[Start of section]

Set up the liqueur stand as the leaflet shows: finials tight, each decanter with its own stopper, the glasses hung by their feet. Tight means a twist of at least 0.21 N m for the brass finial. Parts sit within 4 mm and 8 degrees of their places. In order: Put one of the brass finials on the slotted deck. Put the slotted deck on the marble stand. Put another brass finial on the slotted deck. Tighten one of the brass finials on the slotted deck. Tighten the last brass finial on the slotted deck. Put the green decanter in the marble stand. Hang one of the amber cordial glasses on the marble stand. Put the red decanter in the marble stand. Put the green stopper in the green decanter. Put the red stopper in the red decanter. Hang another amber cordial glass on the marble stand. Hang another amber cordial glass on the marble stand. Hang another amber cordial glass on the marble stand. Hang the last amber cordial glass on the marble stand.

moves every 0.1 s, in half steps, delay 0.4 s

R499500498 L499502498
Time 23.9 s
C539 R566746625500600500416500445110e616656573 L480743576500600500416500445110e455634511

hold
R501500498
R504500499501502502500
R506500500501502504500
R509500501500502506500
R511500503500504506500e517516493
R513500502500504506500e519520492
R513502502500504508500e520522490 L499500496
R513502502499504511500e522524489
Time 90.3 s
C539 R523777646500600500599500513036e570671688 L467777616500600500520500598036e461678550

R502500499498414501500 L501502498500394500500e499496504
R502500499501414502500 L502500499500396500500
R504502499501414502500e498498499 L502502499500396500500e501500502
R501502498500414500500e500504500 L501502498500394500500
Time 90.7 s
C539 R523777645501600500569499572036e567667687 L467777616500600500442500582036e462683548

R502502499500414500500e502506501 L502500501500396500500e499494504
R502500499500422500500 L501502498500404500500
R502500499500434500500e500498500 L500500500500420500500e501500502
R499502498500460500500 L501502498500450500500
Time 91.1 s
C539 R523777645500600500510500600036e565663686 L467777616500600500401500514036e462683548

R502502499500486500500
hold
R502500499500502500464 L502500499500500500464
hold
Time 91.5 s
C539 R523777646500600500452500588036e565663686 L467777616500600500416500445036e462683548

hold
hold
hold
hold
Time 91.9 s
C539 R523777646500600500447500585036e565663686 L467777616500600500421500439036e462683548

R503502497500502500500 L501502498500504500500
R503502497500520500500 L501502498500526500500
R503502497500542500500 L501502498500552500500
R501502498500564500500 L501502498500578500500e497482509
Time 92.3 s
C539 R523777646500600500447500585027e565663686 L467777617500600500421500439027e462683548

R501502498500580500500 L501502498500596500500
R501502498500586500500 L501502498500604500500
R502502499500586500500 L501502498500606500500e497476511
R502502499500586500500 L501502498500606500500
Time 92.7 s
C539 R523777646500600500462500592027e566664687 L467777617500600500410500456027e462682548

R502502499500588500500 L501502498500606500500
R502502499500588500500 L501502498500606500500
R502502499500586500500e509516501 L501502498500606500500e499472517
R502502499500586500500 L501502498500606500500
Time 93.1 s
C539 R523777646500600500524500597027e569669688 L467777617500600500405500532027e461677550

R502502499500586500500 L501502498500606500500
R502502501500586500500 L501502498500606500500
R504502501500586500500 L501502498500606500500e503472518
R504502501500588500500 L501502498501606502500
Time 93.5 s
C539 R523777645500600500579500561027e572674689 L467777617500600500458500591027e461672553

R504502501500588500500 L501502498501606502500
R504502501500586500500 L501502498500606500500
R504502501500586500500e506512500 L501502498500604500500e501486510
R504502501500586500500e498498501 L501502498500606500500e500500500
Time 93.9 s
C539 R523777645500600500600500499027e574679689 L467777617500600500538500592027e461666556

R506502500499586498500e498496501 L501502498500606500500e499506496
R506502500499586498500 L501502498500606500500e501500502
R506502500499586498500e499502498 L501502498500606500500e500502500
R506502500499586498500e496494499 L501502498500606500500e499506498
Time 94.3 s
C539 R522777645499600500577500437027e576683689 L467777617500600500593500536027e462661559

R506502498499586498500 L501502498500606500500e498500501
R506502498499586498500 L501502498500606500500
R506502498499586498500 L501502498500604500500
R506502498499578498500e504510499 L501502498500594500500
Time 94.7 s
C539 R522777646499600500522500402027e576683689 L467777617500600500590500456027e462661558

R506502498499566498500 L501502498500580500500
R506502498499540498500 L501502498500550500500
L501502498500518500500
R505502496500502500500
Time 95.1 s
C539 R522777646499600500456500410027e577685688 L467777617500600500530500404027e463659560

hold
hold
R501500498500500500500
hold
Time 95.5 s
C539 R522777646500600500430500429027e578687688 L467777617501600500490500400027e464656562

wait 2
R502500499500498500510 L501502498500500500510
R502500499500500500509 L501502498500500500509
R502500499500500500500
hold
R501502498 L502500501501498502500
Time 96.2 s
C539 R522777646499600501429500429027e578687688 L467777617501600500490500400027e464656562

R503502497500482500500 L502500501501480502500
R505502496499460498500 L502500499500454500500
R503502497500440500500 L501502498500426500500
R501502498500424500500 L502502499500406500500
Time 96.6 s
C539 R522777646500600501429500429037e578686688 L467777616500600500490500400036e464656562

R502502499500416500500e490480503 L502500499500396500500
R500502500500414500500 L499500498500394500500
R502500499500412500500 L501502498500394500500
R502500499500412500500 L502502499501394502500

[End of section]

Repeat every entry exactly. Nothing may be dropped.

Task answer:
Set up the liqueur stand as the leaflet shows: finials tight, each decanter with its own stopper, the glasses hung by their feet. Tight means a twist of at least 0.21 N m for the brass finial. Parts sit within 4 mm and 8 degrees of their places. In order: Put one of the brass finials on the slotted deck. Put the slotted deck on the marble stand. Put another brass finial on the slotted deck. Tighten one of the brass finials on the slotted deck. Tighten the last brass finial on the slotted deck. Put the green decanter in the marble stand. Hang one of the amber cordial glasses on the marble stand. Put the red decanter in the marble stand. Put the green stopper in the green decanter. Put the red stopper in the red decanter. Hang another amber cordial glass on the marble stand. Hang another amber cordial glass on the marble stand. Hang another amber cordial glass on the marble stand. Hang the last amber cordial glass on the marble stand.

moves every 0.1 s, in half steps, delay 0.4 s

R499500498 L499502498
Time 23.9 s
C539 R566746625500600500416500445110e616656573 L480743576500600500416500445110e455634511

hold
R501500498
R504500499501502502500
R506500500501502504500
R509500501500502506500
R511500503500504506500e517516493
R513500502500504506500e519520492
R513502502500504508500e520522490 L499500496
R513502502499504511500e522524489
Time 90.3 s
C539 R523777646500600500599500513036e570671688 L467777616500600500520500598036e461678550

R502500499498414501500 L501502498500394500500e499496504
R502500499501414502500 L502500499500396500500
R504502499501414502500e498498499 L502502499500396500500e501500502
R501502498500414500500e500504500 L501502498500394500500
Time 90.7 s
C539 R523777645501600500569499572036e567667687 L467777616500600500442500582036e462683548

R502502499500414500500e502506501 L502500501500396500500e499494504
R502500499500422500500 L501502498500404500500
R502500499500434500500e500498500 L500500500500420500500e501500502
R499502498500460500500 L501502498500450500500
Time 91.1 s
C539 R523777645500600500510500600036e565663686 L467777616500600500401500514036e462683548

R502502499500486500500
hold
R502500499500502500464 L502500499500500500464
hold
Time 91.5 s
C539 R523777646500600500452500588036e565663686 L467777616500600500416500445036e462683548

hold
hold
hold
hold
Time 91.9 s
C539 R523777646500600500447500585036e565663686 L467777616500600500421500439036e462683548

R503502497500502500500 L501502498500504500500
R503502497500520500500 L501502498500526500500
R503502497500542500500 L501502498500552500500
R501502498500564500500 L501502498500578500500e497482509
Time 92.3 s
C539 R523777646500600500447500585027e565663686 L467777617500600500421500439027e462683548

R501502498500580500500 L501502498500596500500
R501502498500586500500 L501502498500604500500
R502502499500586500500 L501502498500606500500e497476511
R502502499500586500500 L501502498500606500500
Time 92.7 s
C539 R523777646500600500462500592027e566664687 L467777617500600500410500456027e462682548

R502502499500588500500 L501502498500606500500
R502502499500588500500 L501502498500606500500
R502502499500586500500e509516501 L501502498500606500500e499472517
R502502499500586500500 L501502498500606500500
Time 93.1 s
C539 R523777646500600500524500597027e569669688 L467777617500600500405500532027e461677550

R502502499500586500500 L501502498500606500500
R502502501500586500500 L501502498500606500500
R504502501500586500500 L501502498500606500500e503472518
R504502501500588500500 L501502498501606502500
Time 93.5 s
C539 R523777645500600500579500561027e572674689 L467777617500600500458500591027e461672553

R504502501500588500500 L501502498501606502500
R504502501500586500500 L501502498500606500500
R504502501500586500500e506512500 L501502498500604500500e501486510
R504502501500586500500e498498501 L501502498500606500500e500500500
Time 93.9 s
C539 R523777645500600500600500499027e574679689 L467777617500600500538500592027e461666556

R506502500499586498500e498496501 L501502498500606500500e499506496
R506502500499586498500 L501502498500606500500e501500502
R506502500499586498500e499502498 L501502498500606500500e500502500
R506502500499586498500e496494499 L501502498500606500500e499506498
Time 94.3 s
C539 R522777645499600500577500437027e576683689 L467777617500600500593500536027e462661559

R506502498499586498500 L501502498500606500500e498500501
R506502498499586498500 L501502498500606500500
R506502498499586498500 L501502498500604500500
R506502498499578498500e504510499 L501502498500594500500
Time 94.7 s
C539 R522777646499600500522500402027e576683689 L467777617500600500590500456027e462661558

R506502498499566498500 L501502498500580500500
R506502498499540498500 L501502498500550500500
L501502498500518500500
R505502496500502500500
Time 95.1 s
C539 R522777646499600500456500410027e577685688 L467777617500600500530500404027e463659560

hold
hold
R501500498500500500500
hold
Time 95.5 s
C539 R522777646500600500430500429027e578687688 L467777617501600500490500400027e464656562

wait 2
R502500499500498500510 L501502498500500500510
R502500499500500500509 L501502498500500500509
R502500499500500500500
hold
R501502498 L502500501501498502500
Time 96.2 s
C539 R522777646499600501429500429027e578687688 L467777617501600500490500400027e464656562

R503502497500482500500 L502500501501480502500
R505502496499460498500 L502500499500454500500
R503502497500440500500 L501502498500426500500
R501502498500424500500 L502502499500406500500
Time 96.6 s
C539 R522777646500600501429500429037e578686688 L467777616500600500490500400036e464656562

R502502499500416500500e490480503 L502500499500396500500
R500502500500414500500 L499500498500394500500
R502500499500412500500 L501502498500394500500
R502500499500412500500 L502502499501394502500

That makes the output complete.